Welcu’s now been funded by 500 Startups and Tomorrow Ventures in California and additional Groupon LatAm executives.  It’s grown from two guys in Chile to 35 employees and offices in Chile, Argentina, Brazil and Colombia and is still expanding quickly.  Welcu is a perfect example of how successful entrepreneurs funded a new startup and continue to share their know how.  There are other similar success stories in Chile, but Chile needs more of them and it should be an organized effort.

Chile needs a Dave McClure or Paul Graham who will formalize a seed mentorship program that can help startups navigate the beginning parts of the startup process and mold entrepreneurs who think like their entrepreneurial compatriots in California, NYC and other entrepreneurial hotbeds.
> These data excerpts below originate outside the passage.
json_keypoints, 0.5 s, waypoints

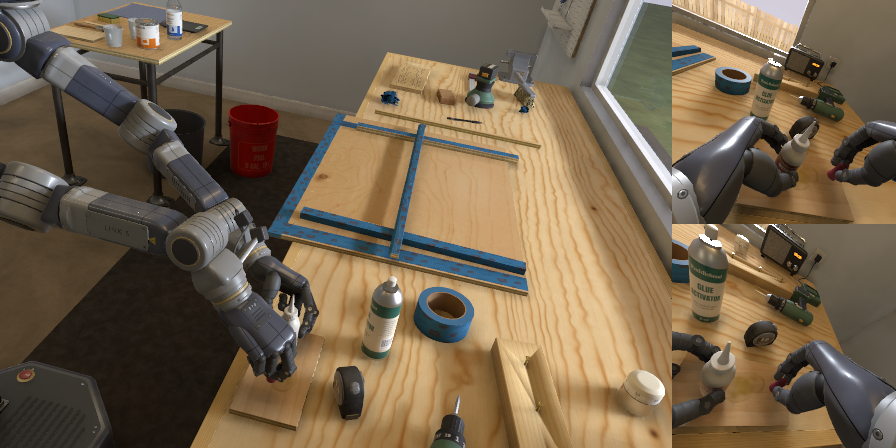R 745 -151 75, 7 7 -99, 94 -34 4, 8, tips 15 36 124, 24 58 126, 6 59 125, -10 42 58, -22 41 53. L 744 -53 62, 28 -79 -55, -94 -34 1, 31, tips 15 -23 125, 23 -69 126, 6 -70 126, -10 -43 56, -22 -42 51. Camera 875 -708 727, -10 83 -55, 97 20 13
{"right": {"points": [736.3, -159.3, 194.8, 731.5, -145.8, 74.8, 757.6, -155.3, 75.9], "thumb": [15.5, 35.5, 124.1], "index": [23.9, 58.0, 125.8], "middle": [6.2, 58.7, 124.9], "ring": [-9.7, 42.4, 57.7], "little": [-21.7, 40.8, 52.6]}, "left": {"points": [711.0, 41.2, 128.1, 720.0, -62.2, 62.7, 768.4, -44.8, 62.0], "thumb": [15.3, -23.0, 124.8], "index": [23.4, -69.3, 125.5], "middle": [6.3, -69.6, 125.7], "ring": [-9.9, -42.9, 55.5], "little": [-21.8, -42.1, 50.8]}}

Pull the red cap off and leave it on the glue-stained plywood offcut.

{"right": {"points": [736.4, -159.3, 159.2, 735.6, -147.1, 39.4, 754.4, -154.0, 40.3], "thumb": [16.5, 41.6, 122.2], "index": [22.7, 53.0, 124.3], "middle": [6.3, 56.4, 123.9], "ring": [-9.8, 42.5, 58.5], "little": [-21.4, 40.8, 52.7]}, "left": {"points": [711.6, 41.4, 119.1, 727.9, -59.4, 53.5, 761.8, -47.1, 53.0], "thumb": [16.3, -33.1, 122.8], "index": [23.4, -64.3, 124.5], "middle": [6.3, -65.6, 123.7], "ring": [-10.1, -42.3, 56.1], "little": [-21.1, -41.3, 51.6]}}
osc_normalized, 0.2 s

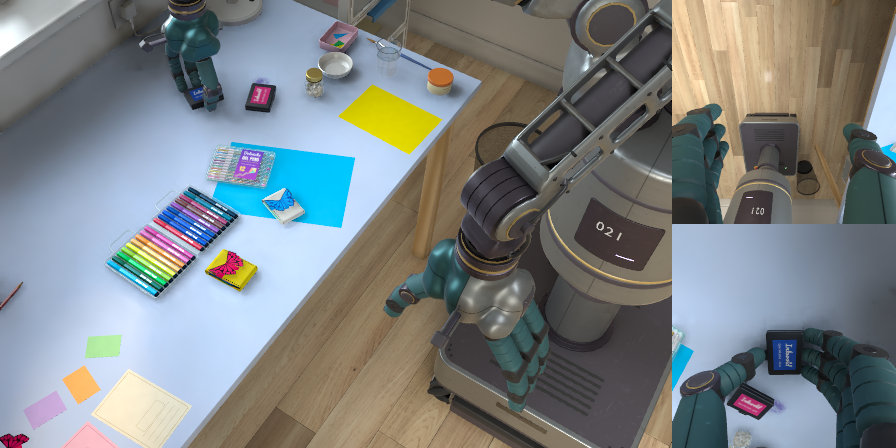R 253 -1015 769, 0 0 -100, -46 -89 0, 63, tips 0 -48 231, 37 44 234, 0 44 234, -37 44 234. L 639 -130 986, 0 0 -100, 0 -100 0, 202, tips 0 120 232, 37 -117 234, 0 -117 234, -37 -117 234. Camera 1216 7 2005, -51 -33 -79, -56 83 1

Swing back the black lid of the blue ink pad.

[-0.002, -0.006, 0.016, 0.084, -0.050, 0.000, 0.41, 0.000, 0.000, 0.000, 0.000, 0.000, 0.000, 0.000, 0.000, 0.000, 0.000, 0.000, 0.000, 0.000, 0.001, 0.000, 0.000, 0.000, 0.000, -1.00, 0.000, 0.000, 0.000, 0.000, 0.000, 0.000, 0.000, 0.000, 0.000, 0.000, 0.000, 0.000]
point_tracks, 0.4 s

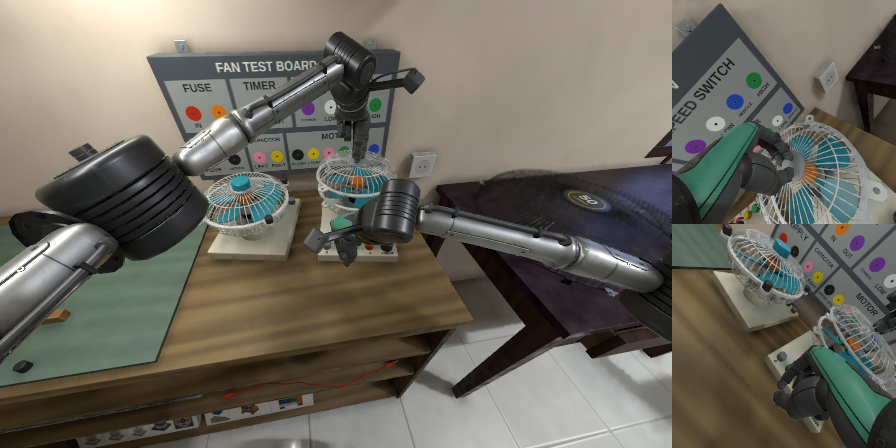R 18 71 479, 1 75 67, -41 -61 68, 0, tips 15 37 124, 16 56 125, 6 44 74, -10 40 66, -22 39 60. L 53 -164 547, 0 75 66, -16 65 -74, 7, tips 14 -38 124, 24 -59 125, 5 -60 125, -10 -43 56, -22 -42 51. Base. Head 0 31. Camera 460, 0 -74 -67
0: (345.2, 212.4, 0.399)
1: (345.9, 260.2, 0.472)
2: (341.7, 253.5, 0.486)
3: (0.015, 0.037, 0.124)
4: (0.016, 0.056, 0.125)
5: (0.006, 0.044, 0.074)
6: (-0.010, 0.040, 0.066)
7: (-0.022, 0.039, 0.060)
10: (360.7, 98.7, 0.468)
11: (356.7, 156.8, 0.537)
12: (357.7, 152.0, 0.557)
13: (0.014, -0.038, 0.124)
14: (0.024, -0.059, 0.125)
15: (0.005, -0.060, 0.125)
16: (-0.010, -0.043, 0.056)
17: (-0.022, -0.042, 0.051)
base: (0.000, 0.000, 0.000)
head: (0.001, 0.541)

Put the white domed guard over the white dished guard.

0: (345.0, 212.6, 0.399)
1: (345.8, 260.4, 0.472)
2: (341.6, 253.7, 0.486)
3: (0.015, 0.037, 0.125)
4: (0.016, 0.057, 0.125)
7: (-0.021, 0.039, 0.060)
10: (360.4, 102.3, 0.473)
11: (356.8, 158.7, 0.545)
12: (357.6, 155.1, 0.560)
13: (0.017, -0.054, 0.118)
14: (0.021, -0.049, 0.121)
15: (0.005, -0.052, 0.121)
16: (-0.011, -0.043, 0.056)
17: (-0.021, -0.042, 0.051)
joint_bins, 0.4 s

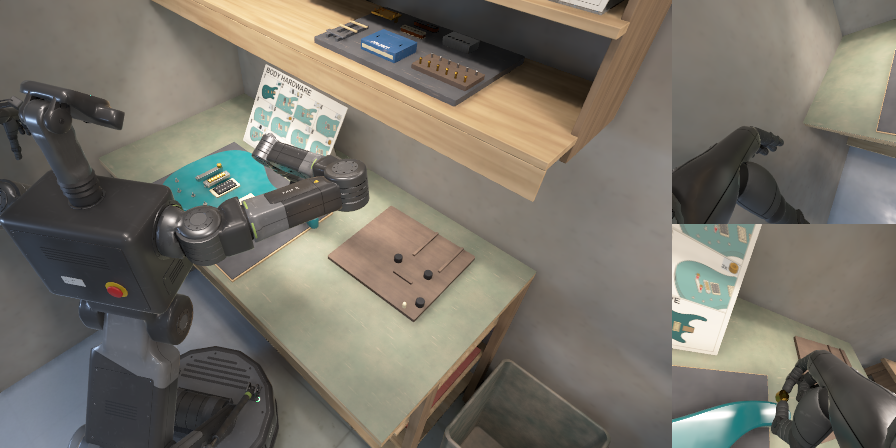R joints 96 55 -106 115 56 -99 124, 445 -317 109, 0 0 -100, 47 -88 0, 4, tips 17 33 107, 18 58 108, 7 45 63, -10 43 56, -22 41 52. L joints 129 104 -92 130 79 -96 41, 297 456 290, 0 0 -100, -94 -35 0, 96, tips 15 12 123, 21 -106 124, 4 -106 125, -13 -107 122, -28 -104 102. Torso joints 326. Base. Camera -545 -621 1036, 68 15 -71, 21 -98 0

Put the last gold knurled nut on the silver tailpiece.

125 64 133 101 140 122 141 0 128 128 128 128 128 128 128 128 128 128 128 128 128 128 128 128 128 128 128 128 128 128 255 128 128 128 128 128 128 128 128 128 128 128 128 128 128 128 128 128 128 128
That’s the gap in Chile’s market.  So who’s it gonna be?  Who will step up and fill the void as Chile’s Paul Graham or Dave McClure?  Will it be you?

I’m Joining Welcu and Moving Back to Chile

In mid January, I knew that Entrustet was going to be acquired and I started to look around for new things to do.  I knew I didn’t want to rush into starting something right away: I’d been running startups non-stop since I was 19, with only a 6 week break between when the ink dried on the ExchangeHut acquisition and when I started Entrustet. I needed a break from the day to day pressure of running a startup.  I needed to recharge so that when I found something I really wanted to work on, I’d be ready.

I knew I wanted to move out of Wisconsin, at least for awhile. I’d lived there my entire life.  I went out to San Francisco and met with some friends and talked to my network in NYC.  Nothing really piqued my interest.  I decided to return to Santiago, where I’d spent six months as part of Startup Chile, to see what I could find.  I was looking for a specific opportunity that met four specific criteria and if I couldn’t, I’d return to the US.  I wanted to join a startup that:

  • Had traction and was generating significant revenue
  • Was expanding across Latin America so I could learn about the markets and expand my network
  • Forced me to work in Spanish all day so that I could finally get fully fluent
  • With a team of founders I could learn from

I talked to all of my contacts in Chile and looked at a bunch of different companies, but one kept hitting all of the metrics: Welcu.

I’d met Nico Orellana and Seba Gamboa in my first few weeks in Chile in 2010 at an asado (bbq).  The two Chilean entrepreneurs were on their way to Palo Alto to try to raise money for their event management company.  We ran into each other in person and on Twitter over the next year and a half and I always admired their progress.  They arrived in Silicon Valley with a simple product and returned to Chile as 500 Startups alums, bosting funding from Eric Schmidt’s (ex-CEO Google) Tomorrow Ventures, the founders of Groupon LatAM and other Groupon execs in South America.

When I got back to Chile, I met with Nico over a michelada and he told me about Welcu’s agressive expansion plans to Colombia, Argentina and Brazil.  In addition to Welcu, Nico and team organize Webprendedor, Latin America’s most important technology and entrepreneurship conference.  Nico told me they needed help with marketing, pr, blogging social media and expansion strategy and offered me a sort of Entrepreneur in Residence position and head of marketing for Latin America.

It met all of my goals:  Welcu is generating significant revenue and expanding quickly.  I’d work in spanish all day, be learning about the Chilean, Argentine, Colombian and Brazilian markets and be learning from two great cofounders, along with an awesome team.

I joined Welcu two months ago as employee number 7.  Now we’re 35 and have offices in Chile, Argentina, Colombia and are opening Brazil as we speak.  We’re hiring as fast as we can.  I work in spanish all day and provide lots of entertainment for my coworkers.  My spanish is already so much better and I’m learning how business gets done in the rest of South America.  Our tech team is incredible and Nico is a great entrepreneur who has many of the traits of my business partners from previous successful startups.  We have a great team and it’s going to be fun as we continue to expand across South America.  For me, this is the perfect opportunity.  The only downside: my first winter in two years.